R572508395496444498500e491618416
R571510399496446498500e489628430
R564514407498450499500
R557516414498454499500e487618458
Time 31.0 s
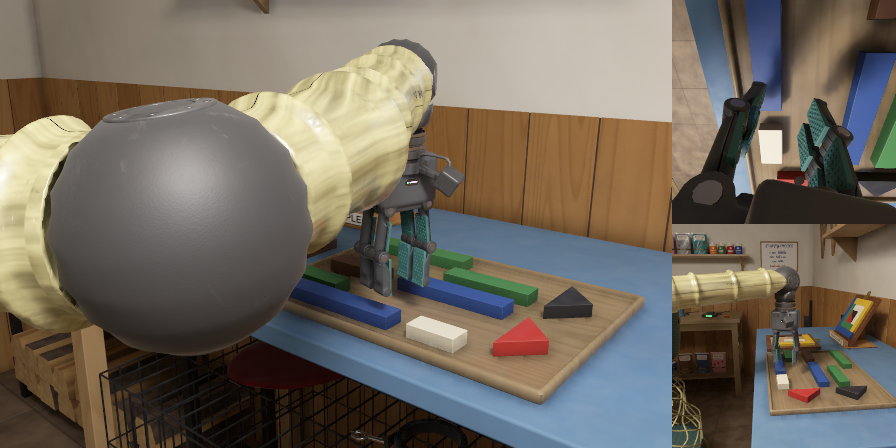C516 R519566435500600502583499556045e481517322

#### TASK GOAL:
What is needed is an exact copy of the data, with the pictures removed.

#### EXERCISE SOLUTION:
R572508395496444498500e491618416
R571510399496446498500e489628430
R564514407498450499500
R557516414498454499500e487618458
Time 31.0 s
C516 R519566435500600502583499556045e481517322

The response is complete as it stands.